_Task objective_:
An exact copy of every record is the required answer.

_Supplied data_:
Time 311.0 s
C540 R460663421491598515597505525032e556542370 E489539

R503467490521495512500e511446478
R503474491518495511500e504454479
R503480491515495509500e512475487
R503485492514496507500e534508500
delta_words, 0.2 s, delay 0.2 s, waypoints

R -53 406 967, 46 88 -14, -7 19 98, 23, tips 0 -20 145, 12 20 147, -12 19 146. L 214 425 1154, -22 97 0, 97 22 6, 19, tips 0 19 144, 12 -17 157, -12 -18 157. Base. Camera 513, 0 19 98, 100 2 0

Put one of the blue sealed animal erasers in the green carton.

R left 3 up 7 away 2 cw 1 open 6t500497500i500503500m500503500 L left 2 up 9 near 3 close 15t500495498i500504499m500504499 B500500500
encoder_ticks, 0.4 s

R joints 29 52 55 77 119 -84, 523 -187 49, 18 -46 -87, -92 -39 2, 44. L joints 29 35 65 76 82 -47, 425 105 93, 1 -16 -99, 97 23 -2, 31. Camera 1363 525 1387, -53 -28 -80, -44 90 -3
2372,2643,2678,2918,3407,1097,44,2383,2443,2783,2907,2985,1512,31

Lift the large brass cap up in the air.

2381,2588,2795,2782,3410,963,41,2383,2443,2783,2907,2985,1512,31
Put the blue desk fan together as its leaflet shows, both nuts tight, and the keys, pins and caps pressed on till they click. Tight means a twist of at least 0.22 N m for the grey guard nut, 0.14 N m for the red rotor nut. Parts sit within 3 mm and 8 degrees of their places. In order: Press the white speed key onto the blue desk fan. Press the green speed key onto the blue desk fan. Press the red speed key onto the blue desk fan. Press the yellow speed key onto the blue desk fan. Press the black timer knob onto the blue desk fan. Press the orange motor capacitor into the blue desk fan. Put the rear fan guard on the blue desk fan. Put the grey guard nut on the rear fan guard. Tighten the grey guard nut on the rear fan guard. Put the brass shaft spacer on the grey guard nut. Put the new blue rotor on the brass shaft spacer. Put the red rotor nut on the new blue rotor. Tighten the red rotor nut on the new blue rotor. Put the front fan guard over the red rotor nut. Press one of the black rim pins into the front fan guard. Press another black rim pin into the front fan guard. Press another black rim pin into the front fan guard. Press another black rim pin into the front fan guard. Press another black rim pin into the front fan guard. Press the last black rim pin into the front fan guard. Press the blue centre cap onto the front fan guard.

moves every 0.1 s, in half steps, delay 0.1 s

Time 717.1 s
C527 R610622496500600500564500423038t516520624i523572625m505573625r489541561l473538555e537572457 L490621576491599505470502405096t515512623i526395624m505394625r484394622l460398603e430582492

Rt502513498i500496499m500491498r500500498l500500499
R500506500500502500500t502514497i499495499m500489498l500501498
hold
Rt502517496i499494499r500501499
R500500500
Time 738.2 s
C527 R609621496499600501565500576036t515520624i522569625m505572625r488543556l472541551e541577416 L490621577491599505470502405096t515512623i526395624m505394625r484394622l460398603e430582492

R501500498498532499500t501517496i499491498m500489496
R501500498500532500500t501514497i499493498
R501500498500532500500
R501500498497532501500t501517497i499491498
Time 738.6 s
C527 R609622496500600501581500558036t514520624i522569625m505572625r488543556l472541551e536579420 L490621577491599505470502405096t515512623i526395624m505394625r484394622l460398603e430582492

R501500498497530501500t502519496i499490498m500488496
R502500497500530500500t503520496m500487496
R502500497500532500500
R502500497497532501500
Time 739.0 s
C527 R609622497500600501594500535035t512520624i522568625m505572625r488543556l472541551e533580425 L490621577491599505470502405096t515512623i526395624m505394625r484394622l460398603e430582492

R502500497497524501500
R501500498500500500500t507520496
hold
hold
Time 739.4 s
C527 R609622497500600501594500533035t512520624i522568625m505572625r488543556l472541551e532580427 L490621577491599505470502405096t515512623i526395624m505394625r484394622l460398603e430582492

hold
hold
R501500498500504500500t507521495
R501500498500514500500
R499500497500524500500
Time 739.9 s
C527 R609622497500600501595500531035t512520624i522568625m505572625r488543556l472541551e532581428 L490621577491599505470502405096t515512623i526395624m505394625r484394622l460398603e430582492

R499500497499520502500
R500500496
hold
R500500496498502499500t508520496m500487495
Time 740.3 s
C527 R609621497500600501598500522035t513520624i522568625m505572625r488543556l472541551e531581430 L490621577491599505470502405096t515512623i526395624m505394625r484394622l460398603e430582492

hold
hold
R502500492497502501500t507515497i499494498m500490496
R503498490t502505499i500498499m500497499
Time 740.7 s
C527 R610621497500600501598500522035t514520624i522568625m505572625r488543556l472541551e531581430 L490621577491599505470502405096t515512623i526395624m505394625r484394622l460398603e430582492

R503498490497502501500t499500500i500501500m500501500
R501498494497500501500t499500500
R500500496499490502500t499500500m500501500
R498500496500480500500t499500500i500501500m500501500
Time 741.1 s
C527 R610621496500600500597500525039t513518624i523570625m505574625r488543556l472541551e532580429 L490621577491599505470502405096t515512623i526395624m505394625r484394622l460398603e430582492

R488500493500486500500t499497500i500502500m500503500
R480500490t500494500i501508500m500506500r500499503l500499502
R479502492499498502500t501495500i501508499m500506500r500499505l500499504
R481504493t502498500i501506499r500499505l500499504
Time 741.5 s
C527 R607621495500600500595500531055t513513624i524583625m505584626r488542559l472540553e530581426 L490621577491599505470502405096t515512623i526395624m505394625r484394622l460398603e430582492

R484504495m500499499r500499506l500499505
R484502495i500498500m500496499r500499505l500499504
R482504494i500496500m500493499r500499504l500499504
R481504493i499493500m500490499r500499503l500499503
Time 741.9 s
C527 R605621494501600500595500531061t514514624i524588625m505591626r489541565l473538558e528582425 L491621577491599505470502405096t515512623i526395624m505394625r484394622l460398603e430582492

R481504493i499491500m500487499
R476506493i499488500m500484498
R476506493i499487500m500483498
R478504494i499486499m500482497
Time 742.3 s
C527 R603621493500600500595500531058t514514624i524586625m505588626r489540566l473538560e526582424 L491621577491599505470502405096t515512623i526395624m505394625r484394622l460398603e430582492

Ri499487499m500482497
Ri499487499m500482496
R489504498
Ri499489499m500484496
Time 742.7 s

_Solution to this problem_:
Time 311.0 s
C540 R460663421491598515597505525032e556542370 E489539

R503467490521495512500e511446478
R503474491518495511500e504454479
R503480491515495509500e512475487
R503485492514496507500e534508500
delta_words, 0.2 s, delay 0.2 s, waypoints

R -53 406 967, 46 88 -14, -7 19 98, 23, tips 0 -20 145, 12 20 147, -12 19 146. L 214 425 1154, -22 97 0, 97 22 6, 19, tips 0 19 144, 12 -17 157, -12 -18 157. Base. Camera 513, 0 19 98, 100 2 0

Put one of the blue sealed animal erasers in the green carton.

R left 3 up 7 away 2 cw 1 open 6t500497500i500503500m500503500 L left 2 up 9 near 3 close 15t500495498i500504499m500504499 B500500500
encoder_ticks, 0.4 s

R joints 29 52 55 77 119 -84, 523 -187 49, 18 -46 -87, -92 -39 2, 44. L joints 29 35 65 76 82 -47, 425 105 93, 1 -16 -99, 97 23 -2, 31. Camera 1363 525 1387, -53 -28 -80, -44 90 -3
2372,2643,2678,2918,3407,1097,44,2383,2443,2783,2907,2985,1512,31

Lift the large brass cap up in the air.

2381,2588,2795,2782,3410,963,41,2383,2443,2783,2907,2985,1512,31
Put the blue desk fan together as its leaflet shows, both nuts tight, and the keys, pins and caps pressed on till they click. Tight means a twist of at least 0.22 N m for the grey guard nut, 0.14 N m for the red rotor nut. Parts sit within 3 mm and 8 degrees of their places. In order: Press the white speed key onto the blue desk fan. Press the green speed key onto the blue desk fan. Press the red speed key onto the blue desk fan. Press the yellow speed key onto the blue desk fan. Press the black timer knob onto the blue desk fan. Press the orange motor capacitor into the blue desk fan. Put the rear fan guard on the blue desk fan. Put the grey guard nut on the rear fan guard. Tighten the grey guard nut on the rear fan guard. Put the brass shaft spacer on the grey guard nut. Put the new blue rotor on the brass shaft spacer. Put the red rotor nut on the new blue rotor. Tighten the red rotor nut on the new blue rotor. Put the front fan guard over the red rotor nut. Press one of the black rim pins into the front fan guard. Press another black rim pin into the front fan guard. Press another black rim pin into the front fan guard. Press another black rim pin into the front fan guard. Press another black rim pin into the front fan guard. Press the last black rim pin into the front fan guard. Press the blue centre cap onto the front fan guard.

moves every 0.1 s, in half steps, delay 0.1 s

Time 717.1 s
C527 R610622496500600500564500423038t516520624i523572625m505573625r489541561l473538555e537572457 L490621576491599505470502405096t515512623i526395624m505394625r484394622l460398603e430582492

Rt502513498i500496499m500491498r500500498l500500499
R500506500500502500500t502514497i499495499m500489498l500501498
hold
Rt502517496i499494499r500501499
R500500500
Time 738.2 s
C527 R609621496499600501565500576036t515520624i522569625m505572625r488543556l472541551e541577416 L490621577491599505470502405096t515512623i526395624m505394625r484394622l460398603e430582492

R501500498498532499500t501517496i499491498m500489496
R501500498500532500500t501514497i499493498
R501500498500532500500
R501500498497532501500t501517497i499491498
Time 738.6 s
C527 R609622496500600501581500558036t514520624i522569625m505572625r488543556l472541551e536579420 L490621577491599505470502405096t515512623i526395624m505394625r484394622l460398603e430582492

R501500498497530501500t502519496i499490498m500488496
R502500497500530500500t503520496m500487496
R502500497500532500500
R502500497497532501500
Time 739.0 s
C527 R609622497500600501594500535035t512520624i522568625m505572625r488543556l472541551e533580425 L490621577491599505470502405096t515512623i526395624m505394625r484394622l460398603e430582492

R502500497497524501500
R501500498500500500500t507520496
hold
hold
Time 739.4 s
C527 R609622497500600501594500533035t512520624i522568625m505572625r488543556l472541551e532580427 L490621577491599505470502405096t515512623i526395624m505394625r484394622l460398603e430582492

hold
hold
R501500498500504500500t507521495
R501500498500514500500
R499500497500524500500
Time 739.9 s
C527 R609622497500600501595500531035t512520624i522568625m505572625r488543556l472541551e532581428 L490621577491599505470502405096t515512623i526395624m505394625r484394622l460398603e430582492

R499500497499520502500
R500500496
hold
R500500496498502499500t508520496m500487495
Time 740.3 s
C527 R609621497500600501598500522035t513520624i522568625m505572625r488543556l472541551e531581430 L490621577491599505470502405096t515512623i526395624m505394625r484394622l460398603e430582492

hold
hold
R502500492497502501500t507515497i499494498m500490496
R503498490t502505499i500498499m500497499
Time 740.7 s
C527 R610621497500600501598500522035t514520624i522568625m505572625r488543556l472541551e531581430 L490621577491599505470502405096t515512623i526395624m505394625r484394622l460398603e430582492

R503498490497502501500t499500500i500501500m500501500
R501498494497500501500t499500500
R500500496499490502500t499500500m500501500
R498500496500480500500t499500500i500501500m500501500
Time 741.1 s
C527 R610621496500600500597500525039t513518624i523570625m505574625r488543556l472541551e532580429 L490621577491599505470502405096t515512623i526395624m505394625r484394622l460398603e430582492

R488500493500486500500t499497500i500502500m500503500
R480500490t500494500i501508500m500506500r500499503l500499502
R479502492499498502500t501495500i501508499m500506500r500499505l500499504
R481504493t502498500i501506499r500499505l500499504
Time 741.5 s
C527 R607621495500600500595500531055t513513624i524583625m505584626r488542559l472540553e530581426 L490621577491599505470502405096t515512623i526395624m505394625r484394622l460398603e430582492

R484504495m500499499r500499506l500499505
R484502495i500498500m500496499r500499505l500499504
R482504494i500496500m500493499r500499504l500499504
R481504493i499493500m500490499r500499503l500499503
Time 741.9 s
C527 R605621494501600500595500531061t514514624i524588625m505591626r489541565l473538558e528582425 L491621577491599505470502405096t515512623i526395624m505394625r484394622l460398603e430582492

R481504493i499491500m500487499
R476506493i499488500m500484498
R476506493i499487500m500483498
R478504494i499486499m500482497
Time 742.3 s
C527 R603621493500600500595500531058t514514624i524586625m505588626r489540566l473538560e526582424 L491621577491599505470502405096t515512623i526395624m505394625r484394622l460398603e430582492

Ri499487499m500482497
Ri499487499m500482496
R489504498
Ri499489499m500484496
Time 742.7 s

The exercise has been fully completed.